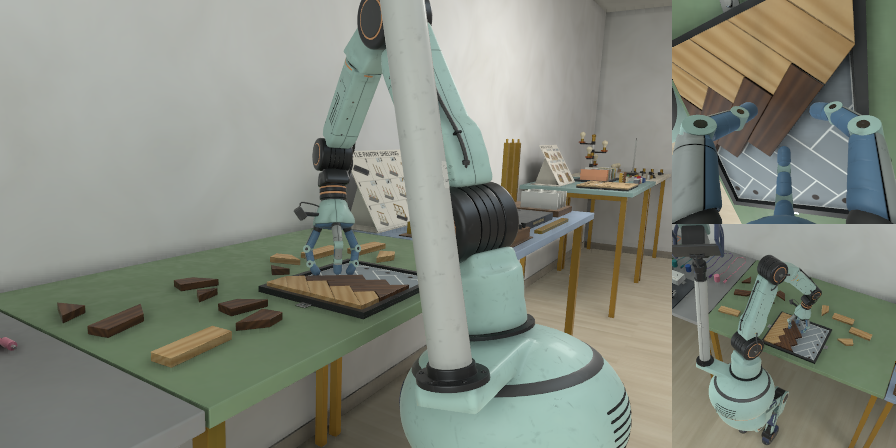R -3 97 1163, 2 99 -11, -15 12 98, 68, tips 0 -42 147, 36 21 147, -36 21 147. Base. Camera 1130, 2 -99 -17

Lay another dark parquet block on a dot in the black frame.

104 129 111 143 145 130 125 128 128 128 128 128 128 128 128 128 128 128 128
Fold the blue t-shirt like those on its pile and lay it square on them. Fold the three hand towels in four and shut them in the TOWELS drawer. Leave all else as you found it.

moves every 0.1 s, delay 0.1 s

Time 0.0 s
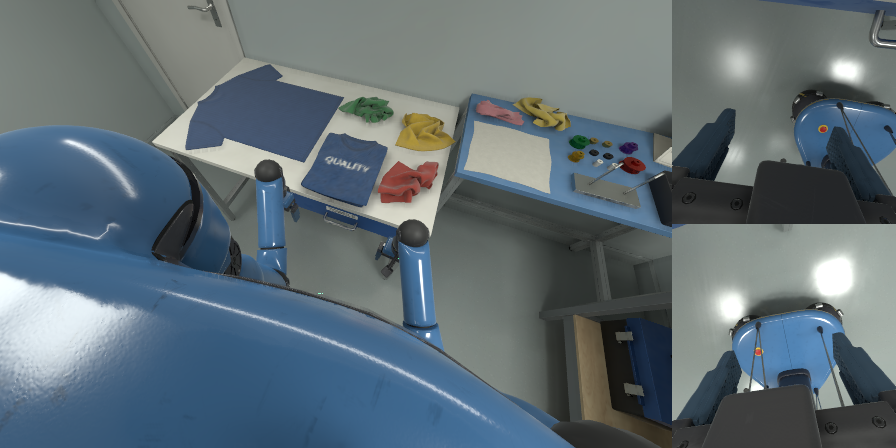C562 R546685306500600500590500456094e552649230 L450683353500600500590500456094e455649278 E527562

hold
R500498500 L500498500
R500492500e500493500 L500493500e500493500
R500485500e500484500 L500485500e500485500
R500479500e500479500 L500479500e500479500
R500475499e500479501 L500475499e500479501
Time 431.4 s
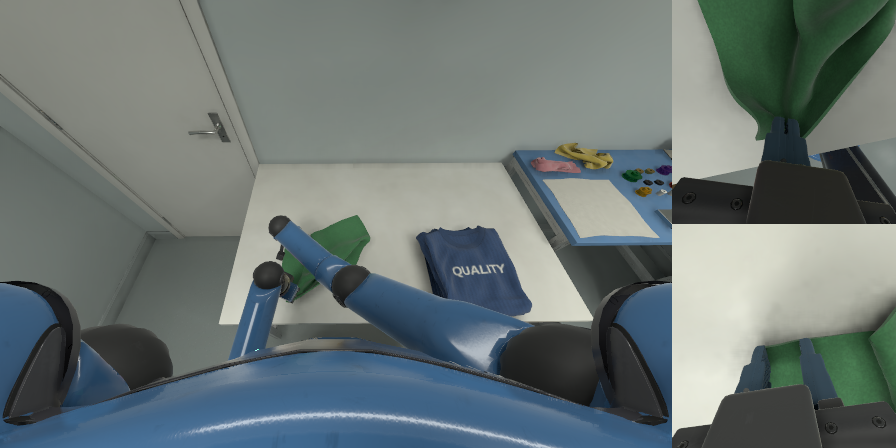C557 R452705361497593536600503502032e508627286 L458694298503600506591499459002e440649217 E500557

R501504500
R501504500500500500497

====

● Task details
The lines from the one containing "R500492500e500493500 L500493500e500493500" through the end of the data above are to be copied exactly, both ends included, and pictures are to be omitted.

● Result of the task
R500492500e500493500 L500493500e500493500
R500485500e500484500 L500485500e500485500
R500479500e500479500 L500479500e500479500
R500475499e500479501 L500475499e500479501
Time 431.4 s
C557 R452705361497593536600503502032e508627286 L458694298503600506591499459002e440649217 E500557

R501504500
R501504500500500500497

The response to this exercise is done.